数少ない例外は2012年の欧州債務危機下の会議か。安全網としての国際通貨基金(IMF)の資金拡充を日本が主導。感慨深かったのか、取材メモに「世界を救ったとの声上がる」とある。しかし、その後また日本の存在感は薄れてしまう。


1985年9月22日、日米英仏と旧西独のG5が協調、米貿易赤字削減のためドル高是正を決めた。いわゆる「プラザ合意」でドル安・円高が急速に進行。日本はバブル経済と崩壊を経て、長期のデフレと停滞に陥る。当時は輸出企業が強くけん引する産業構造だったがゆえに、円高への恐怖感が広がった。

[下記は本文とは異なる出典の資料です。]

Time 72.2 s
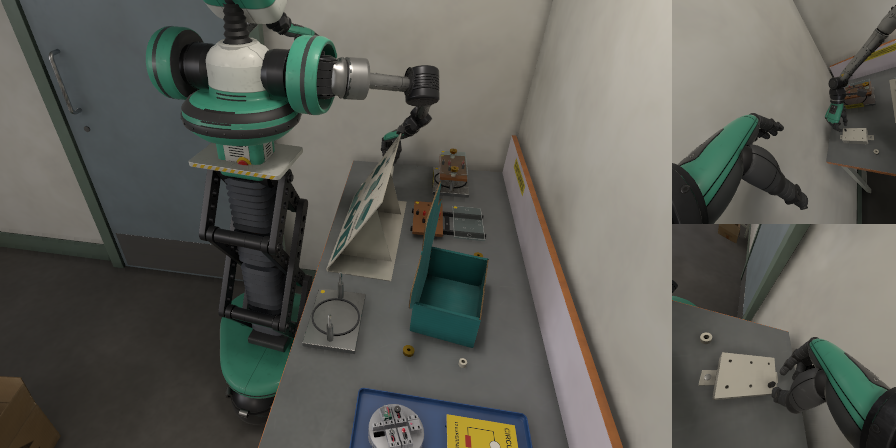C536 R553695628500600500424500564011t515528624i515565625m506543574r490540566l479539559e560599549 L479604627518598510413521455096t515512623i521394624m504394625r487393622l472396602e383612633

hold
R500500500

円高是正(円安誘導)に固執せず、日本企業はもっと技術開発などの投資で生産性を上げるべきではなかったか。それを怠ったなかでの円安は、国力低下を反映しているとの指摘が多く聞かれる。


いまふたたび、歴史的なドル高局面が到来。「アメリカ・ファースト」を掲げるトランプ米政権は高関税を振りかざし、ドル高是正に挑んでいる。そこに「第2のプラザ合意」を重ね見る向きもある。


しかし、40年前のプラザ合意が残した教訓は、基軸通貨と為替相場を人為的に導くことの難しさだろう。この間、欧州ではユーロが誕生し、中国やインドなど新興国が台頭。米国のみならず「自国第一主義」の空気が広がり、協調で市場の道筋を定めることもなおさら困難になっている。


そんな世界経済の荒れゆく潮流に乗り出した日本にとっても、歴史の検証とその教訓から学ぶことは有意義なはずだ。